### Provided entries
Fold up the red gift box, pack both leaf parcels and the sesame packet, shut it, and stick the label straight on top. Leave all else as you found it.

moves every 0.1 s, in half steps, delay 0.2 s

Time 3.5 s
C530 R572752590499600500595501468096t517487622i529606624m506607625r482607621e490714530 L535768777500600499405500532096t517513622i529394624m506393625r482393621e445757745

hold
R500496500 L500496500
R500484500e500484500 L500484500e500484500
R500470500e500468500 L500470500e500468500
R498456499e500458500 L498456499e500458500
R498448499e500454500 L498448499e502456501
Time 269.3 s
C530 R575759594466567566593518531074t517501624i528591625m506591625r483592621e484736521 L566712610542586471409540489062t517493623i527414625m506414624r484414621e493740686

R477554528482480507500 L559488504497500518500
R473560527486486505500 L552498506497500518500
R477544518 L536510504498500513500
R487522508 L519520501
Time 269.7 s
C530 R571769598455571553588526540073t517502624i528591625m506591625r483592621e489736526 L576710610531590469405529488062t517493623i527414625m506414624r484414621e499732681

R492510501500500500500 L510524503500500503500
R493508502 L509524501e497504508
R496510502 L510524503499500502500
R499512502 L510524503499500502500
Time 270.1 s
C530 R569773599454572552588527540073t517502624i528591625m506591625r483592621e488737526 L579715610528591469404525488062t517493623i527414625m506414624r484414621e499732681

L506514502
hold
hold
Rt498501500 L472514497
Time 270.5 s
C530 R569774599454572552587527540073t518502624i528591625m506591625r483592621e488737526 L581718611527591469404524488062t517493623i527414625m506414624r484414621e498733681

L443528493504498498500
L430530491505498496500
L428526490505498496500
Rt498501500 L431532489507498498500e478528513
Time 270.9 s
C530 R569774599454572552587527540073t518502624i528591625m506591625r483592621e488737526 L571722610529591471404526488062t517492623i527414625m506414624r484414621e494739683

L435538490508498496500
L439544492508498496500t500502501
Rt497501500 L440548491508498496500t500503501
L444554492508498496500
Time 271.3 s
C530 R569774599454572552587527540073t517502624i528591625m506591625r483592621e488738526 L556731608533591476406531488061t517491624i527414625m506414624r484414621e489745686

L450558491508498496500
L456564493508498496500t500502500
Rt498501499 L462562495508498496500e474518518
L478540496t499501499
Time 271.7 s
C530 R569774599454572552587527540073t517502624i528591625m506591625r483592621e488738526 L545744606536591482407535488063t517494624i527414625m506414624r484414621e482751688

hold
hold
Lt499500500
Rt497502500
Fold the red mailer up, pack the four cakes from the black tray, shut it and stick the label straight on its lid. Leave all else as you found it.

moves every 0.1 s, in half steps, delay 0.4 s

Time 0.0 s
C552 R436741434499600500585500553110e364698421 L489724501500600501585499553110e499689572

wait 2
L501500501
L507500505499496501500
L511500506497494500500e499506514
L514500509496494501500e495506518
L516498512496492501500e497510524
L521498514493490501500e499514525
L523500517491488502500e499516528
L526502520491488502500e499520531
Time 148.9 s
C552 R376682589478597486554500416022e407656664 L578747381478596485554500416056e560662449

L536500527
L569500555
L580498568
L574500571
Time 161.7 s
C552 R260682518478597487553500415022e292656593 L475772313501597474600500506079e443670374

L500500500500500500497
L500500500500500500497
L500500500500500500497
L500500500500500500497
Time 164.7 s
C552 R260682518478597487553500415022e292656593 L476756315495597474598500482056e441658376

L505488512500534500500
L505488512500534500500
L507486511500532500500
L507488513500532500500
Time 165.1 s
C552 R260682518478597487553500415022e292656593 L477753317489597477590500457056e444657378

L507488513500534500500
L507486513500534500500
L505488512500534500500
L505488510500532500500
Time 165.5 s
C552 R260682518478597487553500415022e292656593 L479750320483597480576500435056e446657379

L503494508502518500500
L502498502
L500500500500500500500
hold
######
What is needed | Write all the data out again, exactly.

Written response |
Fold up the red gift box, pack both leaf parcels and the sesame packet, shut it, and stick the label straight on top. Leave all else as you found it.

moves every 0.1 s, in half steps, delay 0.2 s

Time 3.5 s
C530 R572752590499600500595501468096t517487622i529606624m506607625r482607621e490714530 L535768777500600499405500532096t517513622i529394624m506393625r482393621e445757745

hold
R500496500 L500496500
R500484500e500484500 L500484500e500484500
R500470500e500468500 L500470500e500468500
R498456499e500458500 L498456499e500458500
R498448499e500454500 L498448499e502456501
Time 269.3 s
C530 R575759594466567566593518531074t517501624i528591625m506591625r483592621e484736521 L566712610542586471409540489062t517493623i527414625m506414624r484414621e493740686

R477554528482480507500 L559488504497500518500
R473560527486486505500 L552498506497500518500
R477544518 L536510504498500513500
R487522508 L519520501
Time 269.7 s
C530 R571769598455571553588526540073t517502624i528591625m506591625r483592621e489736526 L576710610531590469405529488062t517493623i527414625m506414624r484414621e499732681

R492510501500500500500 L510524503500500503500
R493508502 L509524501e497504508
R496510502 L510524503499500502500
R499512502 L510524503499500502500
Time 270.1 s
C530 R569773599454572552588527540073t517502624i528591625m506591625r483592621e488737526 L579715610528591469404525488062t517493623i527414625m506414624r484414621e499732681

L506514502
hold
hold
Rt498501500 L472514497
Time 270.5 s
C530 R569774599454572552587527540073t518502624i528591625m506591625r483592621e488737526 L581718611527591469404524488062t517493623i527414625m506414624r484414621e498733681

L443528493504498498500
L430530491505498496500
L428526490505498496500
Rt498501500 L431532489507498498500e478528513
Time 270.9 s
C530 R569774599454572552587527540073t518502624i528591625m506591625r483592621e488737526 L571722610529591471404526488062t517492623i527414625m506414624r484414621e494739683

L435538490508498496500
L439544492508498496500t500502501
Rt497501500 L440548491508498496500t500503501
L444554492508498496500
Time 271.3 s
C530 R569774599454572552587527540073t517502624i528591625m506591625r483592621e488738526 L556731608533591476406531488061t517491624i527414625m506414624r484414621e489745686

L450558491508498496500
L456564493508498496500t500502500
Rt498501499 L462562495508498496500e474518518
L478540496t499501499
Time 271.7 s
C530 R569774599454572552587527540073t517502624i528591625m506591625r483592621e488738526 L545744606536591482407535488063t517494624i527414625m506414624r484414621e482751688

hold
hold
Lt499500500
Rt497502500
Fold the red mailer up, pack the four cakes from the black tray, shut it and stick the label straight on its lid. Leave all else as you found it.

moves every 0.1 s, in half steps, delay 0.4 s

Time 0.0 s
C552 R436741434499600500585500553110e364698421 L489724501500600501585499553110e499689572

wait 2
L501500501
L507500505499496501500
L511500506497494500500e499506514
L514500509496494501500e495506518
L516498512496492501500e497510524
L521498514493490501500e499514525
L523500517491488502500e499516528
L526502520491488502500e499520531
Time 148.9 s
C552 R376682589478597486554500416022e407656664 L578747381478596485554500416056e560662449

L536500527
L569500555
L580498568
L574500571
Time 161.7 s
C552 R260682518478597487553500415022e292656593 L475772313501597474600500506079e443670374

L500500500500500500497
L500500500500500500497
L500500500500500500497
L500500500500500500497
Time 164.7 s
C552 R260682518478597487553500415022e292656593 L476756315495597474598500482056e441658376

L505488512500534500500
L505488512500534500500
L507486511500532500500
L507488513500532500500
Time 165.1 s
C552 R260682518478597487553500415022e292656593 L477753317489597477590500457056e444657378

L507488513500534500500
L507486513500534500500
L505488512500534500500
L505488510500532500500
Time 165.5 s
C552 R260682518478597487553500415022e292656593 L479750320483597480576500435056e446657379

L503494508502518500500
L502498502
L500500500500500500500
hold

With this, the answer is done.